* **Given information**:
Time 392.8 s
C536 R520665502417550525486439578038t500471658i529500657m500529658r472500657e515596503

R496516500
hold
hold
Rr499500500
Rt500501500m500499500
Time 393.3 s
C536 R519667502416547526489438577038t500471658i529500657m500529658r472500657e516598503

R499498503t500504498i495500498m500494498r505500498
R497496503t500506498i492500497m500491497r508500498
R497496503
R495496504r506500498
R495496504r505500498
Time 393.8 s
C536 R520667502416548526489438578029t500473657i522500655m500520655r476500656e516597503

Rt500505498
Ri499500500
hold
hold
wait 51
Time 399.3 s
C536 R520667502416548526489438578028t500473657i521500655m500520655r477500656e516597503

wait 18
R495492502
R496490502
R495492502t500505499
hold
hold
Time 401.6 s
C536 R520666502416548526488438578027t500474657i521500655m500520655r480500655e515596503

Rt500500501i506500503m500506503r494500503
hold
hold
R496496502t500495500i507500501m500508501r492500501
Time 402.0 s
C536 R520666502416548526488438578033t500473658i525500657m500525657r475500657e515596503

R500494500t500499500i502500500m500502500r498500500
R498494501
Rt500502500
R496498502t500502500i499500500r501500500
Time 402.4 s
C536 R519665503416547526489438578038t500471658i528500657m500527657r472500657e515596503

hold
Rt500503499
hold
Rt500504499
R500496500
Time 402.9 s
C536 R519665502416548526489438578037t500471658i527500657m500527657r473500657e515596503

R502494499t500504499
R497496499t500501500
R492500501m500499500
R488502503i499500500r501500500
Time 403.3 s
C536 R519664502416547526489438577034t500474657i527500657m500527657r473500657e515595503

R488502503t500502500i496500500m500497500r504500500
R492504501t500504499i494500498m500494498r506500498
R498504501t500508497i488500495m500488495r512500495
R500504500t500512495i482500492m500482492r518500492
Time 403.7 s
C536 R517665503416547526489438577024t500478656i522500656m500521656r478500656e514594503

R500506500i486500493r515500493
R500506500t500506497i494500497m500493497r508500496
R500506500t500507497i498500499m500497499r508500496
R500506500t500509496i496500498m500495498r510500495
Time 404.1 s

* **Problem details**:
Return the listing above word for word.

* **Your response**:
Time 392.8 s
C536 R520665502417550525486439578038t500471658i529500657m500529658r472500657e515596503

R496516500
hold
hold
Rr499500500
Rt500501500m500499500
Time 393.3 s
C536 R519667502416547526489438577038t500471658i529500657m500529658r472500657e516598503

R499498503t500504498i495500498m500494498r505500498
R497496503t500506498i492500497m500491497r508500498
R497496503
R495496504r506500498
R495496504r505500498
Time 393.8 s
C536 R520667502416548526489438578029t500473657i522500655m500520655r476500656e516597503

Rt500505498
Ri499500500
hold
hold
wait 51
Time 399.3 s
C536 R520667502416548526489438578028t500473657i521500655m500520655r477500656e516597503

wait 18
R495492502
R496490502
R495492502t500505499
hold
hold
Time 401.6 s
C536 R520666502416548526488438578027t500474657i521500655m500520655r480500655e515596503

Rt500500501i506500503m500506503r494500503
hold
hold
R496496502t500495500i507500501m500508501r492500501
Time 402.0 s
C536 R520666502416548526488438578033t500473658i525500657m500525657r475500657e515596503

R500494500t500499500i502500500m500502500r498500500
R498494501
Rt500502500
R496498502t500502500i499500500r501500500
Time 402.4 s
C536 R519665503416547526489438578038t500471658i528500657m500527657r472500657e515596503

hold
Rt500503499
hold
Rt500504499
R500496500
Time 402.9 s
C536 R519665502416548526489438578037t500471658i527500657m500527657r473500657e515596503

R502494499t500504499
R497496499t500501500
R492500501m500499500
R488502503i499500500r501500500
Time 403.3 s
C536 R519664502416547526489438577034t500474657i527500657m500527657r473500657e515595503

R488502503t500502500i496500500m500497500r504500500
R492504501t500504499i494500498m500494498r506500498
R498504501t500508497i488500495m500488495r512500495
R500504500t500512495i482500492m500482492r518500492
Time 403.7 s
C536 R517665503416547526489438577024t500478656i522500656m500521656r478500656e514594503

R500506500i486500493r515500493
R500506500t500506497i494500497m500493497r508500496
R500506500t500507497i498500499m500497499r508500496
R500506500t500509496i496500498m500495498r510500495
Time 404.1 s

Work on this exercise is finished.